This blog entry comes to you from Willam Cheng, IBM Tivoli Vice President, Maximo Asset & Service Management Products
Our
Smarter Planet is composed of Smarter Infrastructures, such as Smarter
Utilities, Smarter Transportation, Smarter Healthcare, and Smarter
Cities, to name only a few. These increasingly intelligent systems are
becoming more and more visible in our daily lives, and hold promise for
improving the services we receive from our social and economic
ecosystems.
A Smarter Infrastructure is made of various, interrelated assets, divided into three categories:
1. Physical assets, such as trains, roadways, power grids, pumps, and buildings.
2. IT assets, such as computers, networks, storage, and sensors.
3. Intelligent assets, an emerging blend of physical and IT assets (such as smart meters and driverless cars).
The focus of Smarter Asset Management for the Smarter Planet is optimizing the usage of all three categories to create a better outcome: For business, a greater return on their assets; for government, better services for its citizens; and for the individual, a higher standard of living and improved quality of life.

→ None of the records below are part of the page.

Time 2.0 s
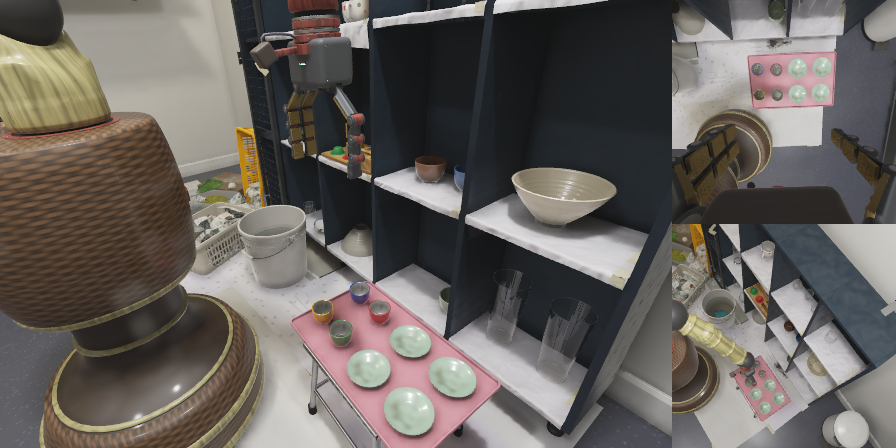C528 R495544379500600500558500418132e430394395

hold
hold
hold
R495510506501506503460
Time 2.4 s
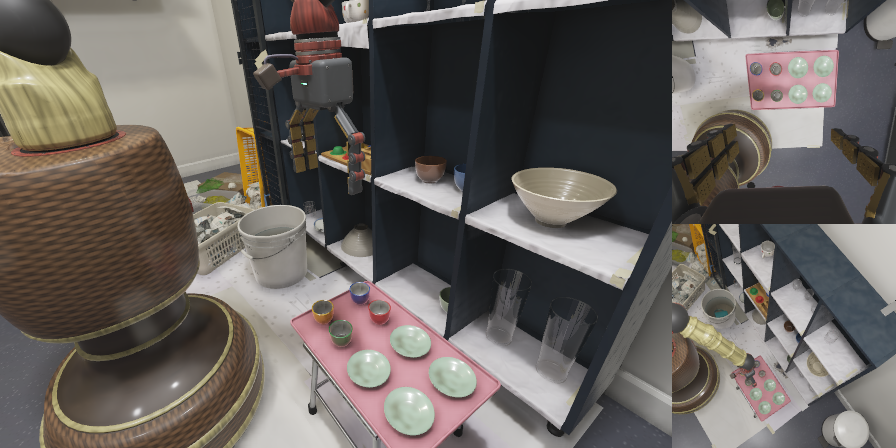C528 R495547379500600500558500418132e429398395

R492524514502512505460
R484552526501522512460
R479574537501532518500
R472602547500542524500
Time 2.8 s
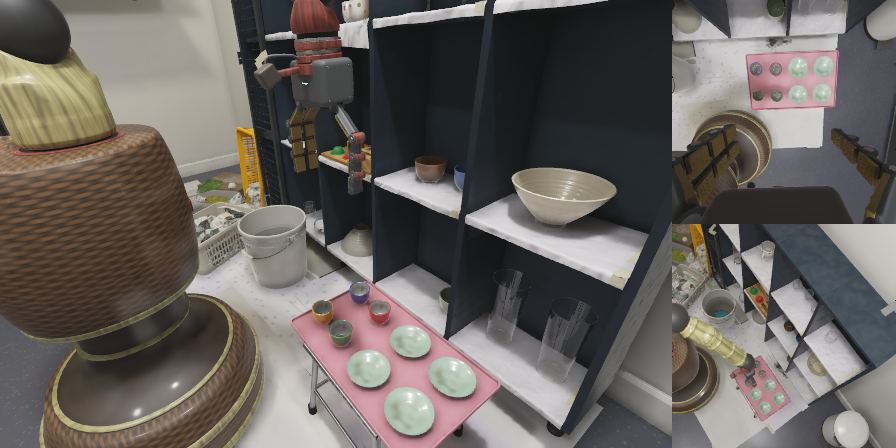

Within a Smarter Infrastructure there are many ways to optimize the usage of assets and improve the asset’s availability while reducing costs. The most important aspect is not about managing the performance of an individual asset. Rather, it is about Service Management: how the asset is operating in the context of the larger system of assets, and optimizing the services that need to be delivered to clients.
Service Management for assets has three important attributes. Visibility enables an organization to see their business operating in real time. Control helps organizations to effectively manage assets and processes that their business relies upon. Automation helps optimize and integrate operational processes that directly support the delivery of revenue generating activities.
Let’s look at an example. In mining, the transportation time of materials from mine to port is critical to revenue generation and time to market. What if one of your trucks breaks down with a hydraulic pump failure? You identify crews available to make the repair, and find you have two options: either repair the pump, which will take 3 hours and cost $300, or install a replacement pump in 1 hour for a cost of $3,000. To optimize the individual asset cost, you decide to repair the pump for $300.
With Service Management you come to a different conclusion. Since your truck delivers $100,000 of material to port every hour, you decide to have the pump replaced (in 1 hr), saving 2 hrs, and preserving $200,000 of revenue.
By managing the truck (asset) in the context of the larger system of assets, as well as the service that was to be performed, Service Management enabled a better business outcome!
The example above is a simple one, but illustrates the insight and benefit that can be derived from leveraging technology to provide Visibility, Control and Automation.
Technology was identified as the most important external force that will impact organizations over the next 3 to 5 years, according to the 2012 IBM Global CEO study. The study also found that outperforming organizations are especially focused on combining technology with the business to drive growth and innovation. As one CEO of an industrial products firm stated, “The biggest risk we face is technological. If we fail to anticipate a huge technology step, we might go out of business.”
The blending of the physical and digital worlds can create tremendous opportunity to leverage technology to optimize and transform your business.
I would like to hear from you about your experiences building and managing an increasingly smarter infrastructure! What is your view of the benefits and risks? What challenges are you facing? Let’s work together to build a Smarter Planet.